No entendía cómo algo así tenía tanta importancia. Por qué su matrimonio se estaba desmoronando con el fin de año. Cada vez tenían menos contacto. Pensaba que si lo conseguía estas Navidades podría aún recuperar su matrimonio con un glorioso polvo a todo color. Por supuesto, rojo.
Sus pensamientos y pesar le llenaron los ojos de lágrimas de rabia. La cola era larguísima. Tenía que conseguirlo a cualquier precio. De repente observó que la gente se movía, como disolviéndose. Le entró un sudor frío. Era horrible: se habían agotado las existencias.
Se quedó allí pasmado mientras las personas de la cola —principalmente mujeres— se marchaban. No podía ser. No no no.
Se acercó raudo a la zona de venta, desencajado y malhumorado.
—¿Se han agotado?
—Así es —respondió un joven muy maqueado, sin mirarlo siquiera.
—¡No puede ser! —Miguel agarró al dependiente del brazo y tiró de él bruscamente.
Un cuarto de hora después estaba en la calle, con la ropa medio rota. Le habían echado los guardias de seguridad porque había montado un sarao de tres pares de cojones. Estaba empapado; llovía a mares y ni se había dado cuenta. Buscó el coche y circuló sin rumbo fijo. Se sentía enfadado con el mundo, con las Fiestas. Decidió meterse por calles que no tuviesen la maldita iluminación navideña.

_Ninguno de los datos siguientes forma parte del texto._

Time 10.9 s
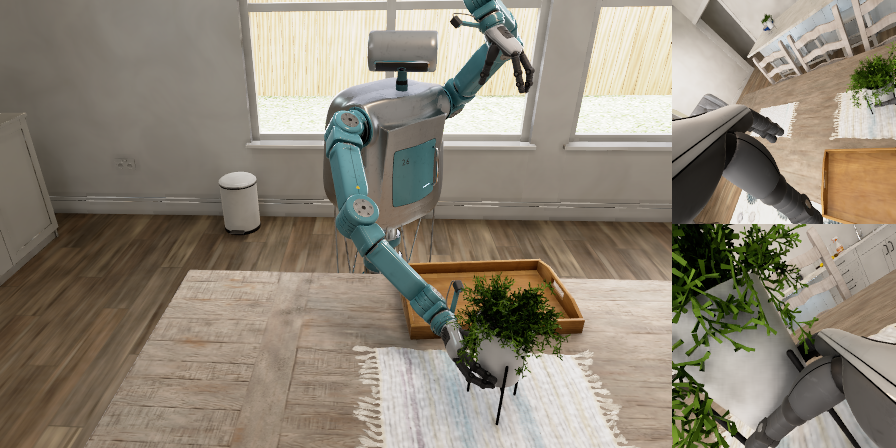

Estaba oscuro y los limpias apenas daban para poder ver bien la vía, que parecía desierta.
No toda.
Allí delante, caminando, vio a una mujer de una complexión parecida a la de Inés que llevaba una bolsa inconfundible: del diseñador de esos perversos artilugios rojos. Las había visto cuando estaba en la cola, eran todas iguales, con un logo muy particular.
Miró por el retrovisor y a los lados. No supo bien qué pasó por su cabeza. Pero sí lo que pasó con su pie.
Aceleró.
Se subió a la acera. El golpe se llevó a la mujer por delante, la embistió con fuerza y por sorpresa, y la lanzó contra la pared. Quedó boca abajo en el pavimento, al parecer muerta. Frenó, salió y recogió la bolsa roja que estaba en el suelo, la dejó en el asiento trasero y salió raudo de aquella oscura calle. Seguramente nadie lo había visto.
Condujo una media hora para tranquilizarse y luego volvió a casa. Comprobó bajo la lluvia el golpe en el coche. El parachoques estaba sin marcas, al igual que la chapa. La lluvia se llevaría cualquier resto.
Miró la bolsa. Dentro del coche verificó la talla. Era perfecta. Y casualmente contenía todas las piezas: sujetador, braga y negligé.
Soltó una carcajada y alzó los puños cerrados, exultante. Guardó todo bien. Más tarde secaría la bolsa plastificada; parecía soportar bien el agua.
«Estas Navidades serán las mejores de mi vida».
Lo primero que le llamó la atención fue que Inés no estuviera en casa.
Lo segundo, una extraña sensación de sospecha.
Lo tercero, que recibió una llamada de la policía.